Tigerlily Foundation's Garrina Ross on 340B drug-pricing program: 'patients are being left behind'

Garrina Ross, Cancer Survivor and Angel Advocate for the Tigerlily Foundation
Garrina Ross, Cancer Survivor and Angel Advocate for the Tigerlily Foundation | Tigerlily Foundation

Garrina Ross of the Tigerlily Foundation said on March 20 that the 340B drug-pricing program should be reformed so discounts intended for vulnerable patients actually lower their costs, instead of being absorbed by hospitals, pharmacy benefit managers, and contract pharmacy arrangements.

The issue is significant because cancer patients often face high out-of-pocket costs for treatment. 

"I’ve seen the brutal financial reality of cancer up close.
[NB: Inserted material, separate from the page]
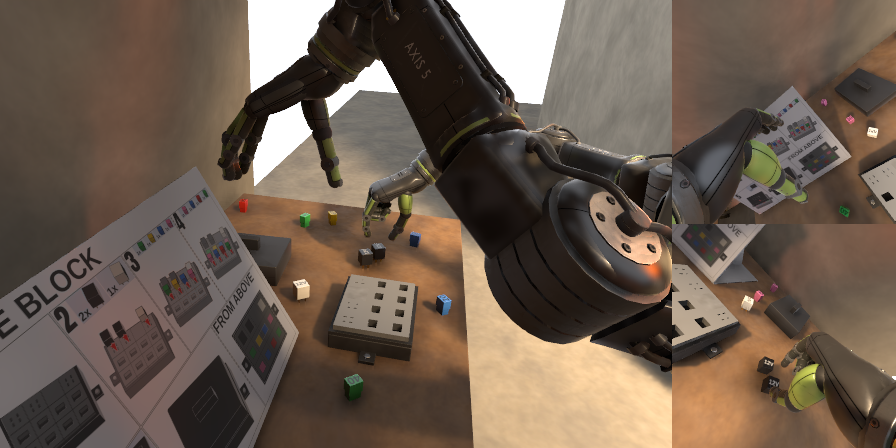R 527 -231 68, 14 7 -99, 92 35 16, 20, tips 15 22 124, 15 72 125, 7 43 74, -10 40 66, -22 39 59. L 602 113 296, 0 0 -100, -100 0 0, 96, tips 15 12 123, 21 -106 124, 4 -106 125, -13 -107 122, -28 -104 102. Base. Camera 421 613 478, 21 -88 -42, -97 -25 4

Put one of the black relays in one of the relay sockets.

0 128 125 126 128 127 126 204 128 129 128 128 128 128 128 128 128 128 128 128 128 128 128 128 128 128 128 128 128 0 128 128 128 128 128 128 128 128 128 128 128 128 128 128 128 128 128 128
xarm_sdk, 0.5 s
I’ve held the hand of a woman skipping a treatment she couldn’t afford and lain awake at night worried about paying for my own. This struggle is why programs like the federal 340B Drug Pricing Program are so vital. 340B was designed to help safety-net providers stretch scarce resources by purchasing outpatient drugs at significant discounts. But somewhere along the way, the system broke. The savings are too often getting lost in a complex web of entities, and patients are being left behind. The burden falls directly on patients. The issue is a system that allows profiteering to flourish," according to Ross via Bridge Michigan.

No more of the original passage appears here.